By
Celia Hunko
January 11, 2008
Despite the barriers and obstacles first-generation students face when applying to college, the number of these students entering the UW continues to increase.
First-generation students, who are typically from low-income backgrounds, are the first in their families to attend college or a university, and they made up 34 percent of the UW’s class of 2010.
Creating a sense of community for these students is a major goal of the Dream Project, an outreach program which pairs college students with high school students to help them through all the steps of the application process, from finding a school that fits to perfecting the personal essay.
Stanley Chernicoff, the director of the program, compared going to college to traveling to a foreign country for those students who have not been a part of the academic culture while growing up.
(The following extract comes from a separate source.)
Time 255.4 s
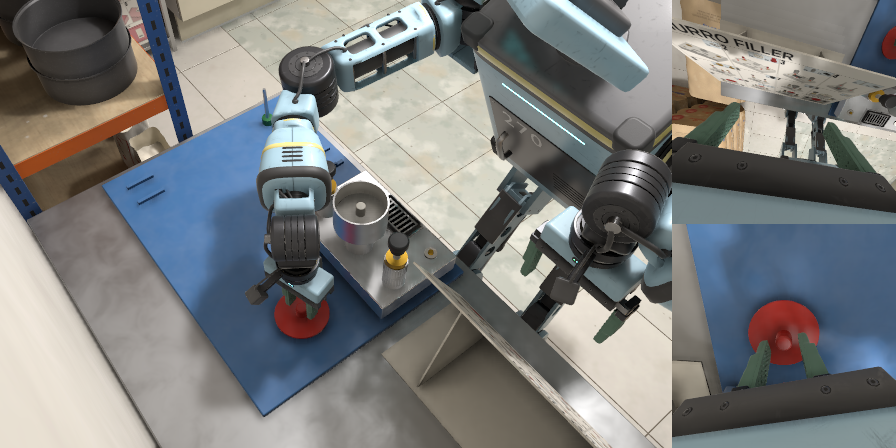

“It’s a different feeling if you grow up in a family where it is always expected that you will attend college than if you are the first person in your family to attend,” he said.
Projects like the Dream Project offer a link between students with different backgrounds.
“[We] are always conscious that not everyone knows the process that you need to go through to get here, and we spend a lot of time educating those people,” said Sheila Edwards Lange, the vice president for minority affairs and diversity.
A large part of the difficulty for first-generation students, Lange said, comes from a lack of self-esteem. “Oftentimes [first-generation students] don’t know how to market themselves, because they haven’t been taught,” she said.
Lange, a first-generation student herself, remembers the daunting task of filling out all the forms and getting everything in on time.
“My mother had no idea what forms I needed and such, so I had to figure a lot of it out on my own and with guidance counselors,” she said.
These gaps in knowledge are the reason that the UW focuses so much effort on outreach programs for first-generation and low-income students.
Alula Asfaw, founder of the Dream Project and a first-generation student, really wanted to do something about the elusiveness of the application process.
“I understood that a lot more people go through what I had gone through: trying to make the transition between high school and college and not have anybody to help you through it,” he said.
The outreach programs aim to stop this feeling of being alone, but first-generation and low-income students still face hurdles that not everyone encounters.
“I think that the kids, after they finally show up … have to overcome the fear and doubt that they are good enough,” Chernicoff said. “They’re heroes.”